The development of hybrid motorcycles for people with disabilities requires a frame design with adequate strength and durability. This study aims to develop a safe and stable hybrid motorcycle frame for people with disabilities, using the Finite Element Analysis approach. The methods used include three-dimensional modeling, static structural analysis, and fatigue analysis to predict fatigue life due to repeated loading. Static loads are determined based on the weight of the rider and vehicle components, while fatigue analysis is assumed for daily use of 200 km at an average speed of 40 km/h and a loading frequency of 500 cycles/day.

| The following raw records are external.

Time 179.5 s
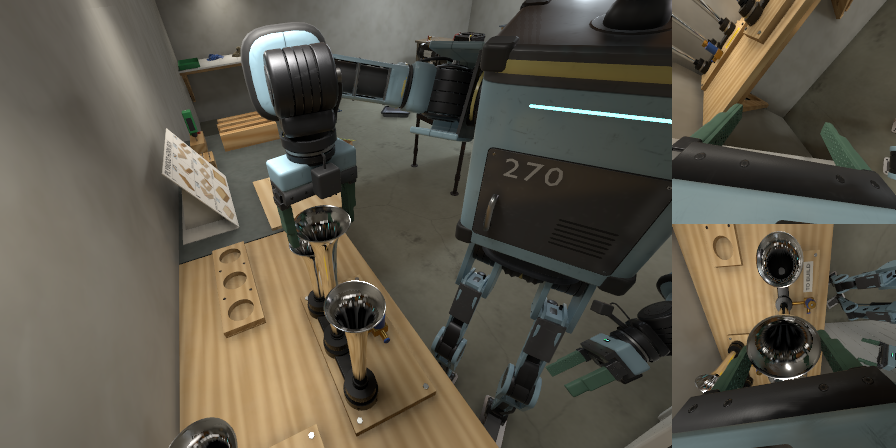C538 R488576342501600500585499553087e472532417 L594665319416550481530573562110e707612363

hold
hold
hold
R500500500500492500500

Simulation results show that the twin-suspension configuration produces a maximum stress of 90.87 MPa and deformation of 0.38 mm with a FOS of 2.75, lower than the monosuspension at 138.4 MPa with deformation of 1.3 mm and a FOS of 1.80. Fatigue analysis shows the fatigue life of the twin suspension to be 2,212,900 cycles with a service life of over 12 years and 44 days, significantly higher than the monosuspension system at 296,840 cycles. These results indicate that the recommended frame design with a twin-suspension configuration offers superior structural performance and long-term durability.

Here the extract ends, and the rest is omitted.